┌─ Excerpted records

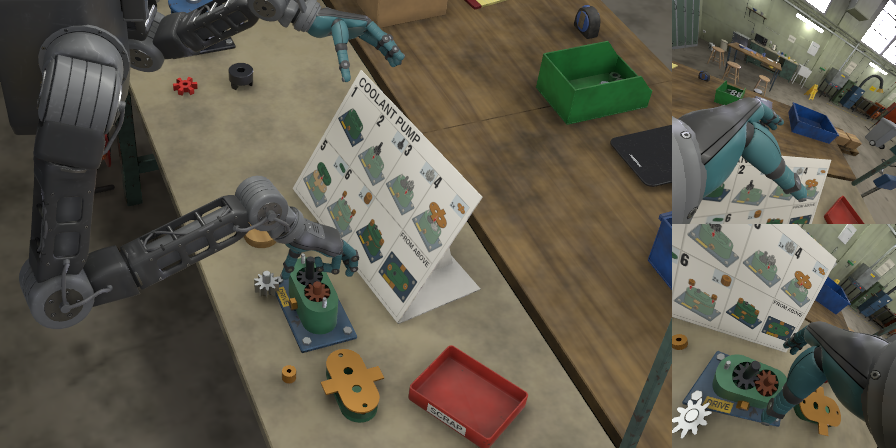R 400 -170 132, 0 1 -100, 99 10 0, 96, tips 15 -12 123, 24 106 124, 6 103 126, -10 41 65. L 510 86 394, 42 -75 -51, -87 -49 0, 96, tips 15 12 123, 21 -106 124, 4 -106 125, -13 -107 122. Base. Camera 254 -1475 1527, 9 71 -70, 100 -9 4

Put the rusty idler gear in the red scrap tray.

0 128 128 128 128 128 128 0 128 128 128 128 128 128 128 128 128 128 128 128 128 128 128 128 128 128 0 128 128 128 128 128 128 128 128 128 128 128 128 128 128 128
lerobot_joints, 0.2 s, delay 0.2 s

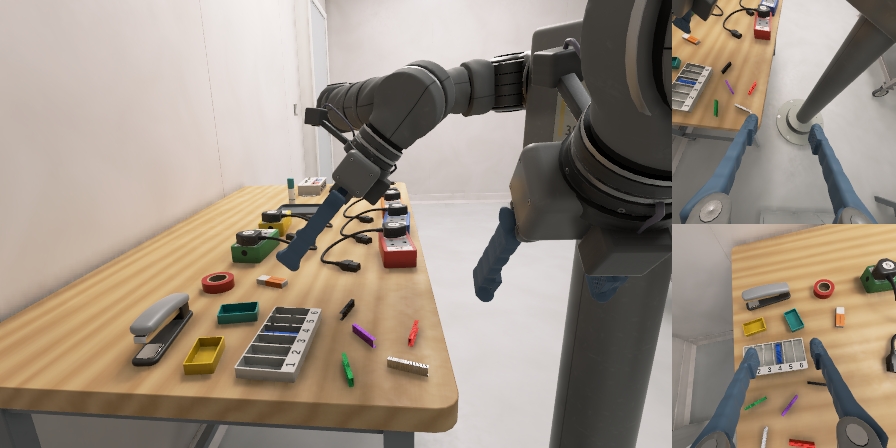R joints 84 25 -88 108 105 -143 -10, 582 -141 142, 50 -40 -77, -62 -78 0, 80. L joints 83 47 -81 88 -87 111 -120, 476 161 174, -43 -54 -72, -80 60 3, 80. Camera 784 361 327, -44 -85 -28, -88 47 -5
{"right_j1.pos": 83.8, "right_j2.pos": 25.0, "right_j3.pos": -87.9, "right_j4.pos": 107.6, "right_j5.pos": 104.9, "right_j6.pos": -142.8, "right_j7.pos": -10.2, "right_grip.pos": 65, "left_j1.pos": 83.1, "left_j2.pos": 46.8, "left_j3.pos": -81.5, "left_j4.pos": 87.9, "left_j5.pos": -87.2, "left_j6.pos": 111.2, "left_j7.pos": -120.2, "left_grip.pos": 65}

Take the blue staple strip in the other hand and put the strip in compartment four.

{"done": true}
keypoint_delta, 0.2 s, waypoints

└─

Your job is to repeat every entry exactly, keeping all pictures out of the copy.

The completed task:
R 400 -170 132, 0 1 -100, 99 10 0, 96, tips 15 -12 123, 24 106 124, 6 103 126, -10 41 65. L 510 86 394, 42 -75 -51, -87 -49 0, 96, tips 15 12 123, 21 -106 124, 4 -106 125, -13 -107 122. Base. Camera 254 -1475 1527, 9 71 -70, 100 -9 4

Put the rusty idler gear in the red scrap tray.

0 128 128 128 128 128 128 0 128 128 128 128 128 128 128 128 128 128 128 128 128 128 128 128 128 128 0 128 128 128 128 128 128 128 128 128 128 128 128 128 128 128
lerobot_joints, 0.2 s, delay 0.2 s

R joints 84 25 -88 108 105 -143 -10, 582 -141 142, 50 -40 -77, -62 -78 0, 80. L joints 83 47 -81 88 -87 111 -120, 476 161 174, -43 -54 -72, -80 60 3, 80. Camera 784 361 327, -44 -85 -28, -88 47 -5
{"right_j1.pos": 83.8, "right_j2.pos": 25.0, "right_j3.pos": -87.9, "right_j4.pos": 107.6, "right_j5.pos": 104.9, "right_j6.pos": -142.8, "right_j7.pos": -10.2, "right_grip.pos": 65, "left_j1.pos": 83.1, "left_j2.pos": 46.8, "left_j3.pos": -81.5, "left_j4.pos": 87.9, "left_j5.pos": -87.2, "left_j6.pos": 111.2, "left_j7.pos": -120.2, "left_grip.pos": 65}

Take the blue staple strip in the other hand and put the strip in compartment four.

{"done": true}
keypoint_delta, 0.2 s, waypoints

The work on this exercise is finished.